Crowd-sourcing tools within the PREPARE analytical platform
Institute of Nuclear and Radiological Sciences and Technology, Energy and Safety, National Center for Scientific Research “Demokritos”,
2 Institute of Informatics and Telecommunications, National Center for Scientific Research “Demokritos”, Agia Paraskevi 15310, Greece
A brief overview of the crowd-sourcing tools developed within the analytical platform of the PREPARE project is presented. Crowd sourcing relates to methods that: offer a Web Content Discovery Service that automatically acquires and analyses content from social networks and the Web to extract information during nuclear or radiological (NR) events as well as the public opinion and perspective regarding an event occurrence and development; support an Ask the Expert Service for the public to have access to information relevant to NR events. Crowd sourcing provides the means to enhance the relevance and quality of publicly available information that is to be distributed through the analytical platform.
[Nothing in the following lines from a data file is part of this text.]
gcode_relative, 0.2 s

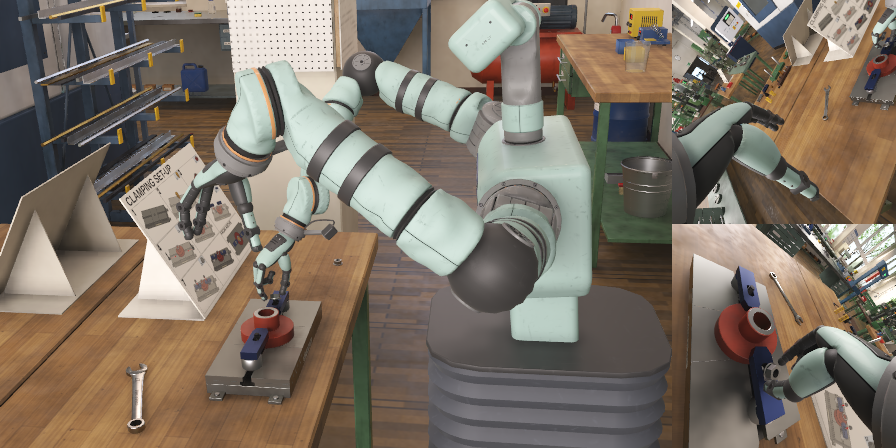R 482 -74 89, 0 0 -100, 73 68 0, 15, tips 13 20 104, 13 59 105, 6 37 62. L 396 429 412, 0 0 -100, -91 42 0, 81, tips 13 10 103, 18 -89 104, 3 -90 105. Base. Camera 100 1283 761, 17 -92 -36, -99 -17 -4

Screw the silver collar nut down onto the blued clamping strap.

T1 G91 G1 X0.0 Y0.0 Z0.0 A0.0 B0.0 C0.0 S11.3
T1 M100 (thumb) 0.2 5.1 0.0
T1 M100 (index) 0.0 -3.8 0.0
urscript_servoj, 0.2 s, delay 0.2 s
To that end, processes have been formulated to collect: Web content relevant to a NR event and analyse it for trend identification regarding public opinions and concerns expressed in Web forums. Large-scale content acquisition and text analytics for Web-forum monitoring within social networks provides results at a scale that cannot be manually achieved; feedback from the user interaction with the system and analyse it to identify documents of interest and relevance to the queries posed.
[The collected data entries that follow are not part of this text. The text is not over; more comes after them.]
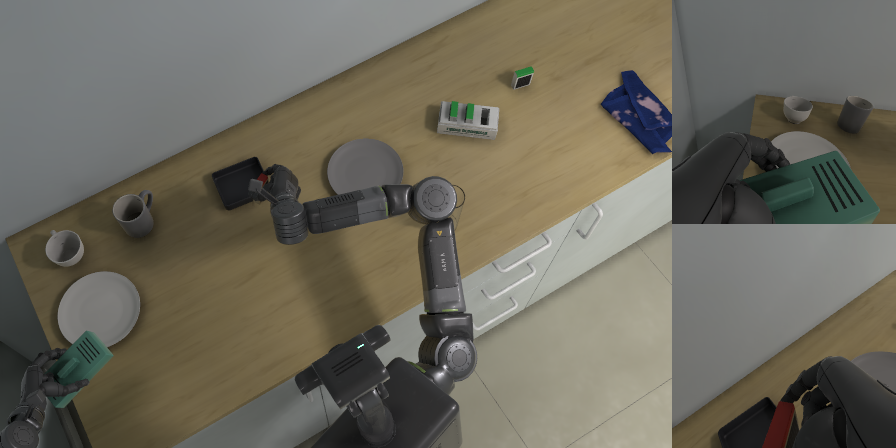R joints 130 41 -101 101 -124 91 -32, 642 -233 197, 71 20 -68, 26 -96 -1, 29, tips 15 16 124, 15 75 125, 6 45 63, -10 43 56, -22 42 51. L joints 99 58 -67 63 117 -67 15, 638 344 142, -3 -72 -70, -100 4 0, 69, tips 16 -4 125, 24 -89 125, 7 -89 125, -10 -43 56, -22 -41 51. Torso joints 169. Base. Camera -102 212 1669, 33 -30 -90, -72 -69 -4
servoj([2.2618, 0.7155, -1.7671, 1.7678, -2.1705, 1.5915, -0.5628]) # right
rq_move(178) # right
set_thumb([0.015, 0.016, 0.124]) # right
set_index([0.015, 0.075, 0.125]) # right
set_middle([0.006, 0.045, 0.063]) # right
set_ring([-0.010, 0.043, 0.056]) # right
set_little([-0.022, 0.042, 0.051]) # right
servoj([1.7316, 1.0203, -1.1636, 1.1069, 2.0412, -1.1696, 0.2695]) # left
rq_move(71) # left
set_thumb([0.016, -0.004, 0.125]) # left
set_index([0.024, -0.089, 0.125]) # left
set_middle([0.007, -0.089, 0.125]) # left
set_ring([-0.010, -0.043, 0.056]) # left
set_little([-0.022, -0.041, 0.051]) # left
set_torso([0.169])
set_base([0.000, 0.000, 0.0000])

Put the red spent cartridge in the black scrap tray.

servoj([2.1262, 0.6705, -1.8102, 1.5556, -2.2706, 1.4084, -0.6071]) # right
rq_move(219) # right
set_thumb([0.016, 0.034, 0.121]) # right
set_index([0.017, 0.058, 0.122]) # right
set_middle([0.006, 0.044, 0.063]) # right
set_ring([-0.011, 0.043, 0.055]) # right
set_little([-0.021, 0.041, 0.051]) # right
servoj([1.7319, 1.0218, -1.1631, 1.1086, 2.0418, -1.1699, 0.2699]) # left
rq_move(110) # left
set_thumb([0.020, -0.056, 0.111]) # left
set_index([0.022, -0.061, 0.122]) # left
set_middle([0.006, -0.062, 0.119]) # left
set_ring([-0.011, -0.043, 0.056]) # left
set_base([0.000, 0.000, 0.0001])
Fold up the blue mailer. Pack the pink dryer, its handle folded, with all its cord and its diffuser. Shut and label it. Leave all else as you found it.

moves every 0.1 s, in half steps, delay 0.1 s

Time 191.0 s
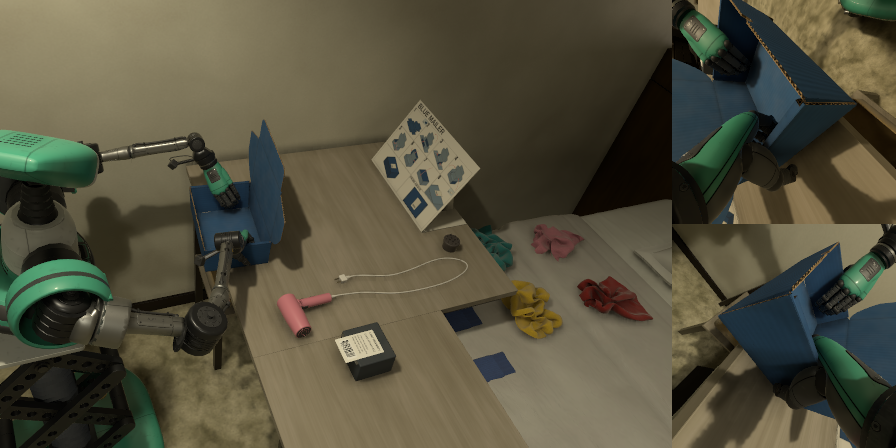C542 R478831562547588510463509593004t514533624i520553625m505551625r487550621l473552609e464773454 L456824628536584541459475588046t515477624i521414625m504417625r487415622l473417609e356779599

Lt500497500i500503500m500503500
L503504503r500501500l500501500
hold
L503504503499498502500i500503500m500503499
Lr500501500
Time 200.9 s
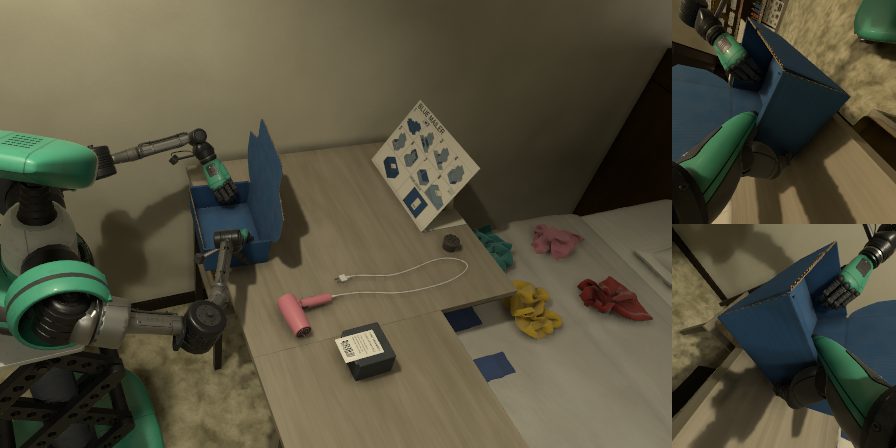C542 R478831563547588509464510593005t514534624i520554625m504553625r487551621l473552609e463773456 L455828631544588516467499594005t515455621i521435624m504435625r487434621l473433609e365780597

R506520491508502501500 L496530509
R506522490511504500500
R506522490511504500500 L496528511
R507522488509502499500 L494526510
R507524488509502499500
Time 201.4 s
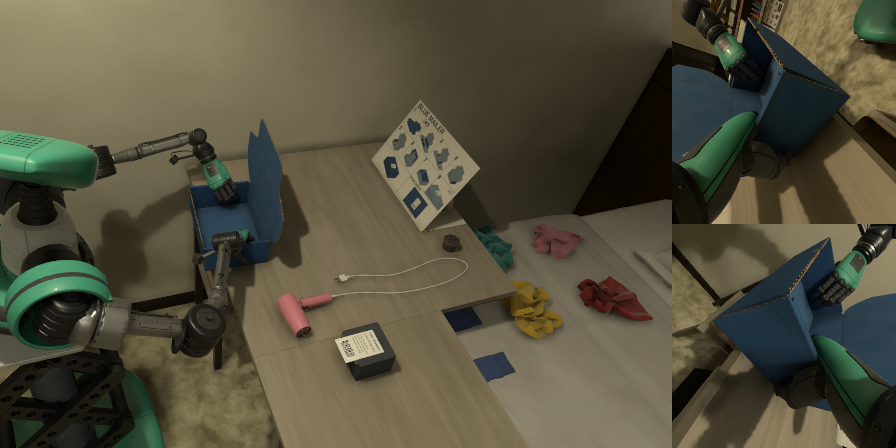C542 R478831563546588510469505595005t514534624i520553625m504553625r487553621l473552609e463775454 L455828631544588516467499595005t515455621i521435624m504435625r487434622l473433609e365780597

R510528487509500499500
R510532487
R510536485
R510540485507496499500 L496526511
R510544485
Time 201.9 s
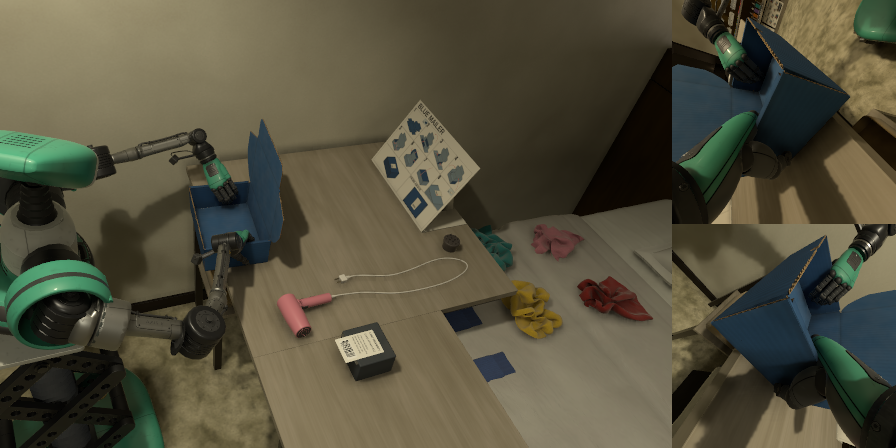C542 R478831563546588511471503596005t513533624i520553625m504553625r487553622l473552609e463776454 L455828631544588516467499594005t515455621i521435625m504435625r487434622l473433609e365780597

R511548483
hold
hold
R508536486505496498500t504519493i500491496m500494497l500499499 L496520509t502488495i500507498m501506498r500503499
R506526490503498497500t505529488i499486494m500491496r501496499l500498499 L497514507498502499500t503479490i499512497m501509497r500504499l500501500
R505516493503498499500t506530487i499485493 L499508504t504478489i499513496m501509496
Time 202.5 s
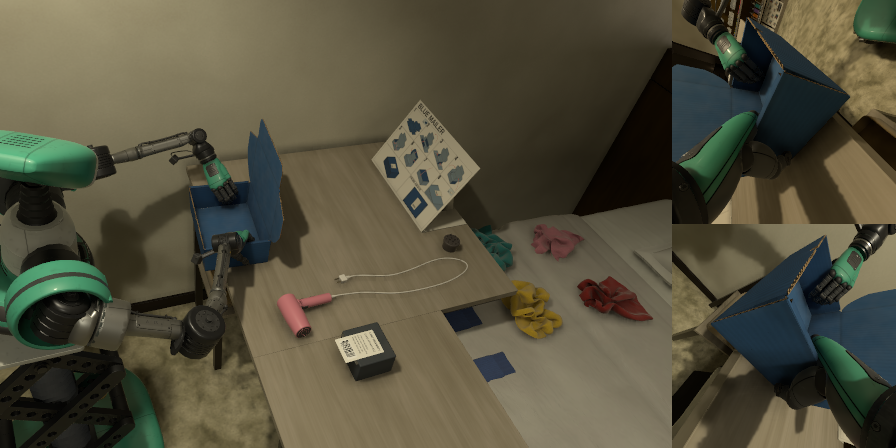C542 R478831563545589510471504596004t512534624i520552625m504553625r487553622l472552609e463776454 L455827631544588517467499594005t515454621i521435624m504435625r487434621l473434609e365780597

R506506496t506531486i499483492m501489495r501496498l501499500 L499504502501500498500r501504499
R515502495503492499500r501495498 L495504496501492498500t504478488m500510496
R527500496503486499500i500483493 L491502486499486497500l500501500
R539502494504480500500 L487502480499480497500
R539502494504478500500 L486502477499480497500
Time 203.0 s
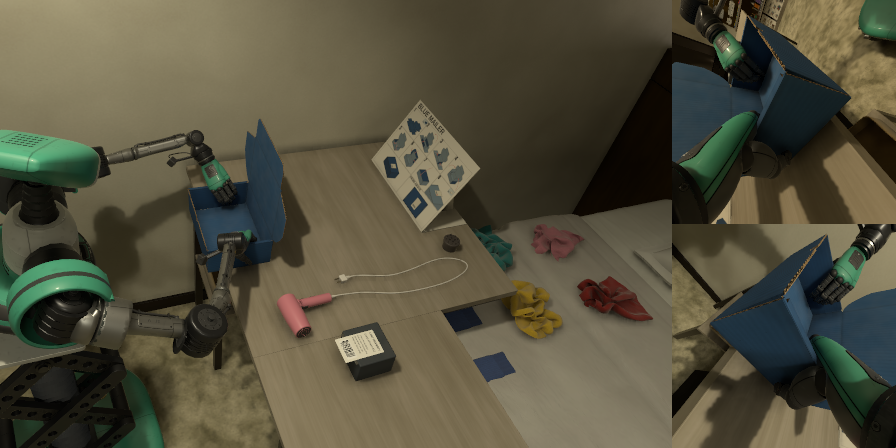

Key words: nuclear or radiological emergency / Web crawling / PREPARE analytical platform
© EDP Sciences 2016
In the General Safety Requirements Part 7 issued in the IAEA Safety Standards Series (IAEA, 2015) it is stated under Requirement 10 that: “…The government shall ensure that arrangements are in place to provide the public who are affected or are potentially affected by a nuclear or radiological emergency with information that is necessary for their protection…” “…The information shall be provided in the languages mainly spoken by the population residing within the emergency planning zones and emergency planning distances” and under Requirement 13 that: “Arrangements shall be made so that in a nuclear or radiological emergency information is provided to the public in plain and understandable language” “…Arrangements shall be made to identify and address, to the extent practicable, misconceptions, rumours and incorrect and misleading information that might be circulating widely in a nuclear or radiological emergency…”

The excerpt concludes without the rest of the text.